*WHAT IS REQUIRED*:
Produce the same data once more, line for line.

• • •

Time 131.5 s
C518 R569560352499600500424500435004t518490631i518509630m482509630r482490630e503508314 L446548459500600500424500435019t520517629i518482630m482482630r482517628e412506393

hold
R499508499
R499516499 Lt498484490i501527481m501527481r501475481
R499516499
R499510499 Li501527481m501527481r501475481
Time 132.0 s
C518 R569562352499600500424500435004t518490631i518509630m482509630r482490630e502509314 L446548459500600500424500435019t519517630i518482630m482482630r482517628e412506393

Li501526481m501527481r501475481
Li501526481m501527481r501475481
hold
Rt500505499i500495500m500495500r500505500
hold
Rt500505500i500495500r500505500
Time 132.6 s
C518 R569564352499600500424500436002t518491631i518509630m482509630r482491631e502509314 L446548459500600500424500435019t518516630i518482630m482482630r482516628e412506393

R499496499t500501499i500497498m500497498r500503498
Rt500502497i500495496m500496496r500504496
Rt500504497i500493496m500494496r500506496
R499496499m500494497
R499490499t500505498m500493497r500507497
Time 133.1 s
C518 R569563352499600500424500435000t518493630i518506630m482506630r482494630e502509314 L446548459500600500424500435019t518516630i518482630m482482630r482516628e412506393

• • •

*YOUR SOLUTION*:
Time 131.5 s
C518 R569560352499600500424500435004t518490631i518509630m482509630r482490630e503508314 L446548459500600500424500435019t520517629i518482630m482482630r482517628e412506393

hold
R499508499
R499516499 Lt498484490i501527481m501527481r501475481
R499516499
R499510499 Li501527481m501527481r501475481
Time 132.0 s
C518 R569562352499600500424500435004t518490631i518509630m482509630r482490630e502509314 L446548459500600500424500435019t519517630i518482630m482482630r482517628e412506393

Li501526481m501527481r501475481
Li501526481m501527481r501475481
hold
Rt500505499i500495500m500495500r500505500
hold
Rt500505500i500495500r500505500
Time 132.6 s
C518 R569564352499600500424500436002t518491631i518509630m482509630r482491631e502509314 L446548459500600500424500435019t518516630i518482630m482482630r482516628e412506393

R499496499t500501499i500497498m500497498r500503498
Rt500502497i500495496m500496496r500504496
Rt500504497i500493496m500494496r500506496
R499496499m500494497
R499490499t500505498m500493497r500507497
Time 133.1 s
C518 R569563352499600500424500435000t518493630i518506630m482506630r482494630e502509314 L446548459500600500424500435019t518516630i518482630m482482630r482516628e412506393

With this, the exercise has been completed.